Alexandre Gomes Gaigalas – 28 de Junho de 2026
Quando alguém diz "escreva em shell POSIX para garantir portabilidade", a intenção é boa.
POSIX é uma especificação. Não um programa. O que de fato executa o seu script é o bash, o dash, o ash, o ksh, o yash, ou um entre uma dúzia de outros. Cada um implementa o POSIX com suas próprias lacunas, extensões e acidentes históricos.
Aqui vai um pequeno experimento. Uma linha, sem flags, sem funções, nada de exótico:
#!/bin/sh
echo "C:\new"
No bash, no ksh e em alguns outros, você recebe de volta exatamente o que digitou:
C:\new
No dash (que é o /bin/sh no Debian, no Ubuntu e no Alpine) a mesma linha imprime:
C:
ew
O echo do dash interpreta \n como uma quebra de linha. O do bash não. Rode isso em todos os shell-versions e os shells se dividem quase pela metade: cerca de metade trata a barra invertida de forma literal, a outra metade a expande.
docker run --rm alganet/shell-versions:all -c 'echo "C:\new"'
O POSIX não desempata. O padrão explicitamente deixa o tratamento que o echo dá às sequências de escape com barra invertida como definido pela implementação, e recomenda que você use printf no lugar. Então "o echo POSIX" não é um comportamento contra o qual você possa escrever um script. É uma divergência documentada.
Este não é um caso extremo forçado. O echo é o primeiro comando que qualquer um aprende. É o que "compatível com POSIX" significa na prática: compatível com as partes que a especificação de fato fixa, nas versões que por acaso vieram instaladas.
Línguas naturais têm dialetos. O português brasileiro e o português europeu são ambos português. Um falante nativo de um entende o outro com algum esforço, mas não são a mesma coisa. Você não pode escrever em português e esperar que funcione de forma idêntica em todo lugar.
O scripting de shell tem o mesmo problema. O bash não é o shell. É um shell com um conjunto específico de comportamentos, muitos dos quais não estão no POSIX e alguns dos quais contradizem implementações que são tecnicamente mais compatíveis (como o dash).
A comunidade finge o contrário. Dizemos "script sh" e queremos dizer "bash com -e -u -o pipefail". Dizemos "compatível com POSIX" e queremos dizer "funcionou na CI". Dizemos "portável" e queremos dizer "rodou nas duas máquinas que testei".
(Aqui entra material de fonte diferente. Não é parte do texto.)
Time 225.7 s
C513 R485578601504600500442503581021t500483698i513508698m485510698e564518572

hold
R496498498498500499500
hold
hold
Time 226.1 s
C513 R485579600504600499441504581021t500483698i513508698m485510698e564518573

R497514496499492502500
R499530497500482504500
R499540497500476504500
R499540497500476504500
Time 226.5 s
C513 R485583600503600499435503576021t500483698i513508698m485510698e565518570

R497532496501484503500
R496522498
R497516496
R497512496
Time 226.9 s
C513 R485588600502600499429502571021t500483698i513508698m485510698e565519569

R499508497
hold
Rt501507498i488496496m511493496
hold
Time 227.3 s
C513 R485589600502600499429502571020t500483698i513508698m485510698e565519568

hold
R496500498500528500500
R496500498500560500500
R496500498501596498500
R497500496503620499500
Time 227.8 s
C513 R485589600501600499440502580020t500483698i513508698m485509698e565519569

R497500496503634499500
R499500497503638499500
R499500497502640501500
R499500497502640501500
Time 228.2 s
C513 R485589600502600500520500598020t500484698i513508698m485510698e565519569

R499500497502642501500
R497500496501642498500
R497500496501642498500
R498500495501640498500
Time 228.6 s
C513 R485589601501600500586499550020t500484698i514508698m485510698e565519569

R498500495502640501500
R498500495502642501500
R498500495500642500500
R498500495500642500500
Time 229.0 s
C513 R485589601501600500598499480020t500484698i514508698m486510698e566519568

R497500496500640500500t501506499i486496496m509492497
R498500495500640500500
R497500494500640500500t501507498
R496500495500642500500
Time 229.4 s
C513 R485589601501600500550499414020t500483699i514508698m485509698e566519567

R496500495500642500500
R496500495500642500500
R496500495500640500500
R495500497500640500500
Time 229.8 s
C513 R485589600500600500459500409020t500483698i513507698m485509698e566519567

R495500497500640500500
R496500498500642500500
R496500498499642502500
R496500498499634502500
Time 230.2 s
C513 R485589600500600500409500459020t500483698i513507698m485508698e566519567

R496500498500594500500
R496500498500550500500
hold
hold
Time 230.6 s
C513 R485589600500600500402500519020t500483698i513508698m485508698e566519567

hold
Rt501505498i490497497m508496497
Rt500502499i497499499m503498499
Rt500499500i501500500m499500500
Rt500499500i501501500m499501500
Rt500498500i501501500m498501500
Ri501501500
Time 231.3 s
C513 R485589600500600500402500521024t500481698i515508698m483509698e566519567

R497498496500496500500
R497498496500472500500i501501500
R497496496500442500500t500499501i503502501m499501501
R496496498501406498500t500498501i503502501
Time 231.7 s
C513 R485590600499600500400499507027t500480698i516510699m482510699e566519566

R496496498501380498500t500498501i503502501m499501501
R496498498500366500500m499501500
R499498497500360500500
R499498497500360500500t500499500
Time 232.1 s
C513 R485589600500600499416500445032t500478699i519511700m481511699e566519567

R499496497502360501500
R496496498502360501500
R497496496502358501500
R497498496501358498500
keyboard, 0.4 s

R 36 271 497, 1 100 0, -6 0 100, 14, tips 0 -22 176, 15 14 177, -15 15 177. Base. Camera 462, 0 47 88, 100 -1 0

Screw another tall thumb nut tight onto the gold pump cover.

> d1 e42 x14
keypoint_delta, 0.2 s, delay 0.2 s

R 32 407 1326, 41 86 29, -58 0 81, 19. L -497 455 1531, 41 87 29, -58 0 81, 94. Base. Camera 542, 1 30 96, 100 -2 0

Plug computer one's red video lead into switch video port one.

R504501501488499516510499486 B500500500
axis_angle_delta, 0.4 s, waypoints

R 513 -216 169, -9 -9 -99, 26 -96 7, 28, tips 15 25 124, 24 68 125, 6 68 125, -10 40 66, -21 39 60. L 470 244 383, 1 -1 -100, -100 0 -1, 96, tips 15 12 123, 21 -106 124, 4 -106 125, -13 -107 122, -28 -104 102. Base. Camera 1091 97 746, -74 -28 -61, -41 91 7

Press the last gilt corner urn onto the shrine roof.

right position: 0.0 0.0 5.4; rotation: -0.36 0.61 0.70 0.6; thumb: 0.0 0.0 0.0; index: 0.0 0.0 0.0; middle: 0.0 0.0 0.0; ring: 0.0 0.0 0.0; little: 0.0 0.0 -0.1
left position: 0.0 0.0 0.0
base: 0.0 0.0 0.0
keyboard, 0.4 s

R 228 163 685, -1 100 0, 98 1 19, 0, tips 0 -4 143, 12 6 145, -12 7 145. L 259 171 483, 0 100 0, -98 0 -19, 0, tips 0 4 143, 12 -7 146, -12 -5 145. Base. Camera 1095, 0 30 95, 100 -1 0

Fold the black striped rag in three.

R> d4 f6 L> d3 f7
Venho construindo o shell-docs, uma referência multi-shell que valida cada recurso documentado em 14 shells. O processo é mecânico: escreva um exemplo, rode em cada shell, registre a saída, verifique se há divergência.
A maioria dos recursos funciona igual. Alguns não.
$# - a contagem de parâmetros posicionais. Funciona em todo lugar, sem surpresas.
local - não está no POSIX de jeito nenhum. Todo shell tem assim mesmo, com regras de escopo diferentes.
$(( )) - expansão aritmética, suportada universalmente. Divisão por zero: varia conforme a implementação.
[[ ]] - não é POSIX, não existe no dash. Se o seu script usa isso sob #!/bin/sh, ele vai falhar silenciosamente em todo sistema onde o /bin/sh é o dash (Debian, Ubuntu, Alpine).
Os que divergem não são bugs. São decisões acumuladas por décadas de implementações independentes, cada uma mirando um ponto ligeiramente diferente na história da especificação: 1988, 2001, 2017.
Portável significa: testado na variedade de shells em que ele vai de fato rodar.
A ferramenta shell-versions rastreia qual versão de cada shell vem com as principais distribuições. No momento em que escrevo, o /bin/sh é:
dash 0.5.12 no Ubuntu 24.04bash 3.2.57 no macOS (inalterado há quinze anos; a GPL v3 manteve o bash 4.x fora do sistema base)busybox ash no Alpineksh93 em algumas distribuições Linux corporativasNão são o mesmo programa. Não têm nem a mesma idade.
Se você escreve #!/bin/bash e fala sério, tudo bem. Pelo menos é honesto. Escreva #!/bin/sh e você está prometendo algo que deveria verificar.
O harness de validação do shell-docs roda cada exemplo contra todos os 14 shells isoladamente, captura a saída padrão e os códigos de saída, e os compara com uma tabela de referência conhecida. Quando uma nova versão de um shell é lançada, você roda de novo.
Isso não é complexo. É só um trabalho que não acontece por padrão.
A recompensa é que "funciona no sh POSIX" pode significar algo concreto: funciona nos catorze shells que testei, e aqui estão os resultados. Essa é uma afirmação diferente de "rodei no bash e pareceu funcionar".
POSIX não é um shell. É uma promessa sobre o que os shells deveriam fazer. A verificação é como você descobre quais delas foram cumpridas.